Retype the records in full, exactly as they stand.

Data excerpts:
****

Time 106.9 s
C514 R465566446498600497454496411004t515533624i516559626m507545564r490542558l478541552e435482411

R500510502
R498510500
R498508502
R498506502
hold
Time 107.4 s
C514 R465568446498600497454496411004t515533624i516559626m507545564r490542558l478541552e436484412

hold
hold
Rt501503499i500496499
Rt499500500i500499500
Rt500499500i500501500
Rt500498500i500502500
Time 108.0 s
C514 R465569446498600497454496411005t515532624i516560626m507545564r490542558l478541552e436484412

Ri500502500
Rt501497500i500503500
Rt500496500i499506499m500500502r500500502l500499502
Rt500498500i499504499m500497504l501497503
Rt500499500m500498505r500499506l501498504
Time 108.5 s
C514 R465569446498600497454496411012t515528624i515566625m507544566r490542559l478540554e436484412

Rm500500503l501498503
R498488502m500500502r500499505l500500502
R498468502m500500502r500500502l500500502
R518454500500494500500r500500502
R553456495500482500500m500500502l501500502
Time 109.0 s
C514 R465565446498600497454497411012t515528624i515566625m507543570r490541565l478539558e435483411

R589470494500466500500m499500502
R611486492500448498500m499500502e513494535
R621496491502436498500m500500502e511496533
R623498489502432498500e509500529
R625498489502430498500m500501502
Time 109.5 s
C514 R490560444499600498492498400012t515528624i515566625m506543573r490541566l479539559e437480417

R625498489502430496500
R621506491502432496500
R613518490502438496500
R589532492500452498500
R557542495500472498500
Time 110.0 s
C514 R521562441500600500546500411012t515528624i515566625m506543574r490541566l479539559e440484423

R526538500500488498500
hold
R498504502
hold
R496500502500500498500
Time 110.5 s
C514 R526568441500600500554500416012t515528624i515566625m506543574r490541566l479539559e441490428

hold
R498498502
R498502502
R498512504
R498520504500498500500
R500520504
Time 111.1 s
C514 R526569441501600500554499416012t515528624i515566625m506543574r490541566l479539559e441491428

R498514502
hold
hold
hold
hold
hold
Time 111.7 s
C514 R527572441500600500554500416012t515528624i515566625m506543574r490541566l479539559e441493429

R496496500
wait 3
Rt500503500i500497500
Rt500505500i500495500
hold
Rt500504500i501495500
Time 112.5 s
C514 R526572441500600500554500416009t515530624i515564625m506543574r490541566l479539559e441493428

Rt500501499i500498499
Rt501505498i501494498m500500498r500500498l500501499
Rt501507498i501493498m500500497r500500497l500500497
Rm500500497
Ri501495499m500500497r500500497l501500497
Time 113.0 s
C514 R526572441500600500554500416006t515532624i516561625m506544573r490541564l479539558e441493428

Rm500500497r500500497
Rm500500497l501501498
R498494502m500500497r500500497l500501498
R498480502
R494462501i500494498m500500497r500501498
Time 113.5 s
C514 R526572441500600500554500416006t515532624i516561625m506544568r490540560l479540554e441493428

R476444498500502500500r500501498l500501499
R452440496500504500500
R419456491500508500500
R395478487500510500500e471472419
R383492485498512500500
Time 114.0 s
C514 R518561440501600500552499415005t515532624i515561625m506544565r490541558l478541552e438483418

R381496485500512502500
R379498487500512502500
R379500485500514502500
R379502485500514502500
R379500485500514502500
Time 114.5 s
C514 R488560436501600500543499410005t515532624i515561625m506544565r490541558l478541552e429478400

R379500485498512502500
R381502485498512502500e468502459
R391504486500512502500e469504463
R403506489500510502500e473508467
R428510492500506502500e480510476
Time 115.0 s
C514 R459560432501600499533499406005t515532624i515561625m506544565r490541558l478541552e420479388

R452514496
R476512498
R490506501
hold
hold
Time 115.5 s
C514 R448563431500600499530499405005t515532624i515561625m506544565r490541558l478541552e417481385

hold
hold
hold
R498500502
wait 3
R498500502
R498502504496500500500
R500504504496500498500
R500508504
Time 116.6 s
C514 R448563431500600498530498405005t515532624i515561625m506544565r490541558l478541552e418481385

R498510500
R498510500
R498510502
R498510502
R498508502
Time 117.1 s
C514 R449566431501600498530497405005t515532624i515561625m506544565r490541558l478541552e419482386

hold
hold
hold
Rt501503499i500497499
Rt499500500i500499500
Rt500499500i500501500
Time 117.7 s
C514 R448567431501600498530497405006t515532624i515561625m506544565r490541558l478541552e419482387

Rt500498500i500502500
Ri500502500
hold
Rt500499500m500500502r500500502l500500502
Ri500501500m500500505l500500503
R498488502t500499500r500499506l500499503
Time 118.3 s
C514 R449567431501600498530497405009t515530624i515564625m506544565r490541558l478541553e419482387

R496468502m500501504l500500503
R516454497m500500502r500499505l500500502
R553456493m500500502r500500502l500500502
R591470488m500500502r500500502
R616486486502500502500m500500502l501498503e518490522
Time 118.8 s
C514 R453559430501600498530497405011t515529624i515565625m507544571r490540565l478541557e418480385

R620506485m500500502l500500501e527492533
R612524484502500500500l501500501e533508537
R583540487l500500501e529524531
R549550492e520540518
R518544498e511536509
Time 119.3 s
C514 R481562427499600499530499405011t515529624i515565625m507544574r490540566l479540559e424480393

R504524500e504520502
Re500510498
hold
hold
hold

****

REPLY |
Time 106.9 s
C514 R465566446498600497454496411004t515533624i516559626m507545564r490542558l478541552e435482411

R500510502
R498510500
R498508502
R498506502
hold
Time 107.4 s
C514 R465568446498600497454496411004t515533624i516559626m507545564r490542558l478541552e436484412

hold
hold
Rt501503499i500496499
Rt499500500i500499500
Rt500499500i500501500
Rt500498500i500502500
Time 108.0 s
C514 R465569446498600497454496411005t515532624i516560626m507545564r490542558l478541552e436484412

Ri500502500
Rt501497500i500503500
Rt500496500i499506499m500500502r500500502l500499502
Rt500498500i499504499m500497504l501497503
Rt500499500m500498505r500499506l501498504
Time 108.5 s
C514 R465569446498600497454496411012t515528624i515566625m507544566r490542559l478540554e436484412

Rm500500503l501498503
R498488502m500500502r500499505l500500502
R498468502m500500502r500500502l500500502
R518454500500494500500r500500502
R553456495500482500500m500500502l501500502
Time 109.0 s
C514 R465565446498600497454497411012t515528624i515566625m507543570r490541565l478539558e435483411

R589470494500466500500m499500502
R611486492500448498500m499500502e513494535
R621496491502436498500m500500502e511496533
R623498489502432498500e509500529
R625498489502430498500m500501502
Time 109.5 s
C514 R490560444499600498492498400012t515528624i515566625m506543573r490541566l479539559e437480417

R625498489502430496500
R621506491502432496500
R613518490502438496500
R589532492500452498500
R557542495500472498500
Time 110.0 s
C514 R521562441500600500546500411012t515528624i515566625m506543574r490541566l479539559e440484423

R526538500500488498500
hold
R498504502
hold
R496500502500500498500
Time 110.5 s
C514 R526568441500600500554500416012t515528624i515566625m506543574r490541566l479539559e441490428

hold
R498498502
R498502502
R498512504
R498520504500498500500
R500520504
Time 111.1 s
C514 R526569441501600500554499416012t515528624i515566625m506543574r490541566l479539559e441491428

R498514502
hold
hold
hold
hold
hold
Time 111.7 s
C514 R527572441500600500554500416012t515528624i515566625m506543574r490541566l479539559e441493429

R496496500
wait 3
Rt500503500i500497500
Rt500505500i500495500
hold
Rt500504500i501495500
Time 112.5 s
C514 R526572441500600500554500416009t515530624i515564625m506543574r490541566l479539559e441493428

Rt500501499i500498499
Rt501505498i501494498m500500498r500500498l500501499
Rt501507498i501493498m500500497r500500497l500500497
Rm500500497
Ri501495499m500500497r500500497l501500497
Time 113.0 s
C514 R526572441500600500554500416006t515532624i516561625m506544573r490541564l479539558e441493428

Rm500500497r500500497
Rm500500497l501501498
R498494502m500500497r500500497l500501498
R498480502
R494462501i500494498m500500497r500501498
Time 113.5 s
C514 R526572441500600500554500416006t515532624i516561625m506544568r490540560l479540554e441493428

R476444498500502500500r500501498l500501499
R452440496500504500500
R419456491500508500500
R395478487500510500500e471472419
R383492485498512500500
Time 114.0 s
C514 R518561440501600500552499415005t515532624i515561625m506544565r490541558l478541552e438483418

R381496485500512502500
R379498487500512502500
R379500485500514502500
R379502485500514502500
R379500485500514502500
Time 114.5 s
C514 R488560436501600500543499410005t515532624i515561625m506544565r490541558l478541552e429478400

R379500485498512502500
R381502485498512502500e468502459
R391504486500512502500e469504463
R403506489500510502500e473508467
R428510492500506502500e480510476
Time 115.0 s
C514 R459560432501600499533499406005t515532624i515561625m506544565r490541558l478541552e420479388

R452514496
R476512498
R490506501
hold
hold
Time 115.5 s
C514 R448563431500600499530499405005t515532624i515561625m506544565r490541558l478541552e417481385

hold
hold
hold
R498500502
wait 3
R498500502
R498502504496500500500
R500504504496500498500
R500508504
Time 116.6 s
C514 R448563431500600498530498405005t515532624i515561625m506544565r490541558l478541552e418481385

R498510500
R498510500
R498510502
R498510502
R498508502
Time 117.1 s
C514 R449566431501600498530497405005t515532624i515561625m506544565r490541558l478541552e419482386

hold
hold
hold
Rt501503499i500497499
Rt499500500i500499500
Rt500499500i500501500
Time 117.7 s
C514 R448567431501600498530497405006t515532624i515561625m506544565r490541558l478541552e419482387

Rt500498500i500502500
Ri500502500
hold
Rt500499500m500500502r500500502l500500502
Ri500501500m500500505l500500503
R498488502t500499500r500499506l500499503
Time 118.3 s
C514 R449567431501600498530497405009t515530624i515564625m506544565r490541558l478541553e419482387

R496468502m500501504l500500503
R516454497m500500502r500499505l500500502
R553456493m500500502r500500502l500500502
R591470488m500500502r500500502
R616486486502500502500m500500502l501498503e518490522
Time 118.8 s
C514 R453559430501600498530497405011t515529624i515565625m507544571r490540565l478541557e418480385

R620506485m500500502l500500501e527492533
R612524484502500500500l501500501e533508537
R583540487l500500501e529524531
R549550492e520540518
R518544498e511536509
Time 119.3 s
C514 R481562427499600499530499405011t515529624i515565625m507544574r490540566l479540559e424480393

R504524500e504520502
Re500510498
hold
hold
hold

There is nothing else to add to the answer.